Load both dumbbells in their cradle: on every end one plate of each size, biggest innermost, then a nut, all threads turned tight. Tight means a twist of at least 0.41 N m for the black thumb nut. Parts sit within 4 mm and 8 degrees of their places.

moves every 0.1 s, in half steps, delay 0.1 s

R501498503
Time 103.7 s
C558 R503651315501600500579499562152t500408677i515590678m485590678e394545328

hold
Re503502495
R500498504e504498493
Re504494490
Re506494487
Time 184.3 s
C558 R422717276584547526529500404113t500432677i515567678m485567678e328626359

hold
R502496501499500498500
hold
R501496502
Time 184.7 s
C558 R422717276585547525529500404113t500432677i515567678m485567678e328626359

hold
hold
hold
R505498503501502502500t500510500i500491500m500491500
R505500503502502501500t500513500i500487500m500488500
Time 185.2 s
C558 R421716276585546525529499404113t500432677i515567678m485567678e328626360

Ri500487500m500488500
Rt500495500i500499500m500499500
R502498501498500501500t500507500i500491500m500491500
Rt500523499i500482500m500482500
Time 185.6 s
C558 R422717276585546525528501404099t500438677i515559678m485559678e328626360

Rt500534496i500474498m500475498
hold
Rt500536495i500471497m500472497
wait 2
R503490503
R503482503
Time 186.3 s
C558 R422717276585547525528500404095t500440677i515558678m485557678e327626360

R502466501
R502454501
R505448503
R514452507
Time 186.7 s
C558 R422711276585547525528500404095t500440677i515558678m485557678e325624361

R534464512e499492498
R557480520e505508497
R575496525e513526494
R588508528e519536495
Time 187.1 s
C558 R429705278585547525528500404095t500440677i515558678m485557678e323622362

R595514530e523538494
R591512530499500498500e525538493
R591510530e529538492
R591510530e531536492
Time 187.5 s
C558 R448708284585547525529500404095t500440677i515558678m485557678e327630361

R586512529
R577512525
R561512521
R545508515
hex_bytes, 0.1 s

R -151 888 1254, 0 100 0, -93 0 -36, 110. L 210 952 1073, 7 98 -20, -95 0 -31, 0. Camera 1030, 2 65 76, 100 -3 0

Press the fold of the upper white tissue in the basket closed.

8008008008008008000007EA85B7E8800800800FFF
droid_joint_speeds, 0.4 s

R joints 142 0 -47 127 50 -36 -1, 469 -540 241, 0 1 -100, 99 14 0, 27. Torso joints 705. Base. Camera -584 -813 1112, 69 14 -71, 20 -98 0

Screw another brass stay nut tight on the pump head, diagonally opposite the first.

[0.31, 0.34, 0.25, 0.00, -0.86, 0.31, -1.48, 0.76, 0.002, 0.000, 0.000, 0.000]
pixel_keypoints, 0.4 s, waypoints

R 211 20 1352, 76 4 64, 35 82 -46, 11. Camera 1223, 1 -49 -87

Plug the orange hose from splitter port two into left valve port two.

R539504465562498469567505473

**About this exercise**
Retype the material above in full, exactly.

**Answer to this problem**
Load both dumbbells in their cradle: on every end one plate of each size, biggest innermost, then a nut, all threads turned tight. Tight means a twist of at least 0.41 N m for the black thumb nut. Parts sit within 4 mm and 8 degrees of their places.

moves every 0.1 s, in half steps, delay 0.1 s

R501498503
Time 103.7 s
C558 R503651315501600500579499562152t500408677i515590678m485590678e394545328

hold
Re503502495
R500498504e504498493
Re504494490
Re506494487
Time 184.3 s
C558 R422717276584547526529500404113t500432677i515567678m485567678e328626359

hold
R502496501499500498500
hold
R501496502
Time 184.7 s
C558 R422717276585547525529500404113t500432677i515567678m485567678e328626359

hold
hold
hold
R505498503501502502500t500510500i500491500m500491500
R505500503502502501500t500513500i500487500m500488500
Time 185.2 s
C558 R421716276585546525529499404113t500432677i515567678m485567678e328626360

Ri500487500m500488500
Rt500495500i500499500m500499500
R502498501498500501500t500507500i500491500m500491500
Rt500523499i500482500m500482500
Time 185.6 s
C558 R422717276585546525528501404099t500438677i515559678m485559678e328626360

Rt500534496i500474498m500475498
hold
Rt500536495i500471497m500472497
wait 2
R503490503
R503482503
Time 186.3 s
C558 R422717276585547525528500404095t500440677i515558678m485557678e327626360

R502466501
R502454501
R505448503
R514452507
Time 186.7 s
C558 R422711276585547525528500404095t500440677i515558678m485557678e325624361

R534464512e499492498
R557480520e505508497
R575496525e513526494
R588508528e519536495
Time 187.1 s
C558 R429705278585547525528500404095t500440677i515558678m485557678e323622362

R595514530e523538494
R591512530499500498500e525538493
R591510530e529538492
R591510530e531536492
Time 187.5 s
C558 R448708284585547525529500404095t500440677i515558678m485557678e327630361

R586512529
R577512525
R561512521
R545508515
hex_bytes, 0.1 s

R -151 888 1254, 0 100 0, -93 0 -36, 110. L 210 952 1073, 7 98 -20, -95 0 -31, 0. Camera 1030, 2 65 76, 100 -3 0

Press the fold of the upper white tissue in the basket closed.

8008008008008008000007EA85B7E8800800800FFF
droid_joint_speeds, 0.4 s

R joints 142 0 -47 127 50 -36 -1, 469 -540 241, 0 1 -100, 99 14 0, 27. Torso joints 705. Base. Camera -584 -813 1112, 69 14 -71, 20 -98 0

Screw another brass stay nut tight on the pump head, diagonally opposite the first.

[0.31, 0.34, 0.25, 0.00, -0.86, 0.31, -1.48, 0.76, 0.002, 0.000, 0.000, 0.000]
pixel_keypoints, 0.4 s, waypoints

R 211 20 1352, 76 4 64, 35 82 -46, 11. Camera 1223, 1 -49 -87

Plug the orange hose from splitter port two into left valve port two.

R539504465562498469567505473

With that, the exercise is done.